Arte corporal de nueve estrellas de Hegemon – Capítulo 2735 Humillación
Capítulo 2735 Humillación
“No te preocupes, ese día nunca llegará. Nadie puede proteger sus secretos frente a mí. El Señor Santo me dio un mes, para que podamos jugar despacio. No hay necesidad de apresurarse, jeje…”
La espada del Heaven Executioner de repente se iluminó con runas, y la apuñaló en el pecho de Long Chen.
Cuando resonó el sonido de raspar contra el hueso, el cuerpo de Long Chen se retorció violentamente. El dolor hizo que las venas de su frente se hincharan, pero aun así no emitió ningún sonido.

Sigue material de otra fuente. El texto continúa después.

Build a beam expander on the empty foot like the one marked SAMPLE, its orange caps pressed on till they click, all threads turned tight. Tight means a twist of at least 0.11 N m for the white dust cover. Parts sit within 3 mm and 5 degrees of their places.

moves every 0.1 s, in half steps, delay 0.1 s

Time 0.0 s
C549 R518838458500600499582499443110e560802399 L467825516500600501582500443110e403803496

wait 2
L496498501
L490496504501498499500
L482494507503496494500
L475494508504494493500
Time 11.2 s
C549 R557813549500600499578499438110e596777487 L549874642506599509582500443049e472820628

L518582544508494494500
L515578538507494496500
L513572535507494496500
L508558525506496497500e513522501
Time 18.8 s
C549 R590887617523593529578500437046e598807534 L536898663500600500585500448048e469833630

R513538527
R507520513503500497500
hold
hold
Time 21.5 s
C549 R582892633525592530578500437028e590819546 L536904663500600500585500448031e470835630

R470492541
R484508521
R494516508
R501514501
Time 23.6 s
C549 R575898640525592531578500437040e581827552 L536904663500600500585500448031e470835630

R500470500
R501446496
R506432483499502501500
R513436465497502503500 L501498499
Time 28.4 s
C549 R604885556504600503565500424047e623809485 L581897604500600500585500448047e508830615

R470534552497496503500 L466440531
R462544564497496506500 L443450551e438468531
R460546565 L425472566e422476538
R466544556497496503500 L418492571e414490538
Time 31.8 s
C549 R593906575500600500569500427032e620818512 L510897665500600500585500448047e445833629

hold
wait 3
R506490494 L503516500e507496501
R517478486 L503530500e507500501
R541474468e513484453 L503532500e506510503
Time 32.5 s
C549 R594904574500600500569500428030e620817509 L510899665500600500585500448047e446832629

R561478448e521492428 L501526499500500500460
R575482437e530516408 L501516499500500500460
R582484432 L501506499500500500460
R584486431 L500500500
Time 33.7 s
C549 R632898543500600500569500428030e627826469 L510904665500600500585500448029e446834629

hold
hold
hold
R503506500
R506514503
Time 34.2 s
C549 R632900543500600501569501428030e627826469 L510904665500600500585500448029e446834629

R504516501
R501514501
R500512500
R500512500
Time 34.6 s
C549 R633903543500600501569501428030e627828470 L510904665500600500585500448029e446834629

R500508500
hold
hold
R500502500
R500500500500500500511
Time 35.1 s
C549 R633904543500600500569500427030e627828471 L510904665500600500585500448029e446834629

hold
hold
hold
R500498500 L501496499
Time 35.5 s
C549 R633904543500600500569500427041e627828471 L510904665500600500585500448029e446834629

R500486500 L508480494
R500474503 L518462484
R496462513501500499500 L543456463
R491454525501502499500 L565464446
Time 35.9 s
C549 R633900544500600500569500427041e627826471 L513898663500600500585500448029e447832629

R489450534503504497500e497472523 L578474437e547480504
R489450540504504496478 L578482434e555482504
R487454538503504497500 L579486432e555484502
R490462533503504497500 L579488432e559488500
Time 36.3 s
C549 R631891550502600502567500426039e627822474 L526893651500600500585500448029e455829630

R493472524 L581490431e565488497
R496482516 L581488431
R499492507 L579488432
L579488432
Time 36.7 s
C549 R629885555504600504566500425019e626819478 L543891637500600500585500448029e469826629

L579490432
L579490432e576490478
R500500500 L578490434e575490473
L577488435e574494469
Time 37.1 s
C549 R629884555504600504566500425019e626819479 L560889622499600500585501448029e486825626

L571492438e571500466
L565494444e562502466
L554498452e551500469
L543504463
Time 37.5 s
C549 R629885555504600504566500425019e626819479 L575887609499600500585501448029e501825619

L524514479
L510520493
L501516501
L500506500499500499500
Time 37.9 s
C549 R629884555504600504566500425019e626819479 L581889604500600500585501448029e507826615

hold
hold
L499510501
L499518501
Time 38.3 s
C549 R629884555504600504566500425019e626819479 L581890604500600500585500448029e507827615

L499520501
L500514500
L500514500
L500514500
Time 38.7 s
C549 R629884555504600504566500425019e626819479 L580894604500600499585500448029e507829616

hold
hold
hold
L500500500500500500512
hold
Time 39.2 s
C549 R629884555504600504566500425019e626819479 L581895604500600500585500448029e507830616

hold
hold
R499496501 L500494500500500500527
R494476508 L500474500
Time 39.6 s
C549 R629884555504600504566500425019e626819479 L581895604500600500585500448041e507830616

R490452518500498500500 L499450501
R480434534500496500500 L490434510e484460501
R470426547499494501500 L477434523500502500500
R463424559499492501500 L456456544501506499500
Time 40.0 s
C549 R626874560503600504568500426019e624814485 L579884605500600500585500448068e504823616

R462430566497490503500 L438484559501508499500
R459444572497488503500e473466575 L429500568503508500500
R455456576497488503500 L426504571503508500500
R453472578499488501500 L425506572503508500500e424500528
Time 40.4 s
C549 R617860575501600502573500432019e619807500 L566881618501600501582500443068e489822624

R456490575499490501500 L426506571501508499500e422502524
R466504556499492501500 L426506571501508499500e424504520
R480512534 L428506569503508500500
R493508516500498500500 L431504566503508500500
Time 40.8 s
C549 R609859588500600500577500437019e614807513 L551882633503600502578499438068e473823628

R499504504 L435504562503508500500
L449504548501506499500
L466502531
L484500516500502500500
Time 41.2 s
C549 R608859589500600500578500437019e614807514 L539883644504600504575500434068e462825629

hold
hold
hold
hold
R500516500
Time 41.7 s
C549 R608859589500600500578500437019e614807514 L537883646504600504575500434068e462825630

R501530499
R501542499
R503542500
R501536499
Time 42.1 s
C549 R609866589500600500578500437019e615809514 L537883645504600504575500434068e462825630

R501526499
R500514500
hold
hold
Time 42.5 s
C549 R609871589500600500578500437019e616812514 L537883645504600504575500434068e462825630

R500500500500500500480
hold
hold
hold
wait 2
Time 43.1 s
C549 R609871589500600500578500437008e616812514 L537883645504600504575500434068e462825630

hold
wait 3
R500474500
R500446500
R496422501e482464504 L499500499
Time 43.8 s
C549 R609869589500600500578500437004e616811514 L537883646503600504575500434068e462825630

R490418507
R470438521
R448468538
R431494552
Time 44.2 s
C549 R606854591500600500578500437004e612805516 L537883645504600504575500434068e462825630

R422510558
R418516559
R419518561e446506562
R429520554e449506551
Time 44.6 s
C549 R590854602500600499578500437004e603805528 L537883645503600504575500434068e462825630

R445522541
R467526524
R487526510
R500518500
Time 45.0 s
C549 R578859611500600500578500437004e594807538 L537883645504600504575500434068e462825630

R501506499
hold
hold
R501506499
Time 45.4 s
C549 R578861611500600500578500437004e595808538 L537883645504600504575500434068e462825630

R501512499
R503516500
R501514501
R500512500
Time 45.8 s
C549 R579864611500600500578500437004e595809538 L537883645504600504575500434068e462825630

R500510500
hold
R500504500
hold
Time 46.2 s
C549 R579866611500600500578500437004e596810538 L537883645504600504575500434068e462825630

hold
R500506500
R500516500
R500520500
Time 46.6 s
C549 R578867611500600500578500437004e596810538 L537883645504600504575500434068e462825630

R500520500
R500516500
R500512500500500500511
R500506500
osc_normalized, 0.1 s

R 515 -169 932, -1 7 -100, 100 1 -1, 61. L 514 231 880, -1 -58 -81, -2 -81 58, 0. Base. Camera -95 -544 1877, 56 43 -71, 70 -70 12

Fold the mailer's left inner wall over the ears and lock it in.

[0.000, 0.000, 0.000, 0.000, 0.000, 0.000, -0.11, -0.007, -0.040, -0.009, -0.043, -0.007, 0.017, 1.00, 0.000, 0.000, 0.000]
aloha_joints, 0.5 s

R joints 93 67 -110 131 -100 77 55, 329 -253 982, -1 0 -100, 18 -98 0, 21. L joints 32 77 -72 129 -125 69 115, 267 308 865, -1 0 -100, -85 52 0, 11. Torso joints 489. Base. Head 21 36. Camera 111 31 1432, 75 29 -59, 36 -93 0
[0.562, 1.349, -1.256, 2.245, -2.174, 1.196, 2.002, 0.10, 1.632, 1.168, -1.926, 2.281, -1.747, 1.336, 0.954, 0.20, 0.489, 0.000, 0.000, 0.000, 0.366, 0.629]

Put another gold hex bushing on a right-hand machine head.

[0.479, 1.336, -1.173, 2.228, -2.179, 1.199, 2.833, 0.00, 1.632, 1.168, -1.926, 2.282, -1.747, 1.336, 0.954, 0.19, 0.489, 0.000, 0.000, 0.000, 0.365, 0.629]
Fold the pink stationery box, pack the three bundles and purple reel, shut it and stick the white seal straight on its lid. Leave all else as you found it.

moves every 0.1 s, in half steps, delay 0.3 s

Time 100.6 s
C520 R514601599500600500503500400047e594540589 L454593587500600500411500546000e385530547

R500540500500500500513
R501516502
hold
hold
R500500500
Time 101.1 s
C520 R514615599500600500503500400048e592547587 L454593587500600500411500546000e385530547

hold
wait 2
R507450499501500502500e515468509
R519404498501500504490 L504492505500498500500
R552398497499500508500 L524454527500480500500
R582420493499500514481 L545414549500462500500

“Cuando se llevaron tu Spirit Bone, parecía que no estaba muy limpio. Déjame ayudarte a ordenar…” El Verdugo Celestial sonrió inquietantemente y comenzó a arrastrar su espada hacia abajo. El Spirit Bone era lo que conectaba el espíritu y el Blood Qi, y se podría decir que su ubicación es el punto más sensible del cuerpo humano. Para que una cuchilla atravesara allí, era suficiente para que una persona quisiera morir.
«¿Duele? Si te duele, debes gritar. Eso podría hacerte sentir mejor. Las palabras del Verdugo Celestial eran tentadoras. Definitivamente tenían un efecto poderoso en alguien con un dolor inimaginable. Sin embargo, Long Chen sabía que una vez que gritara, su última defensa mental se derrumbaría. Esta fue una batalla mental.
El dolor se apoderó del cuerpo de Long Chen como un tsunami. Apretó los dientes, sin hacer ruido.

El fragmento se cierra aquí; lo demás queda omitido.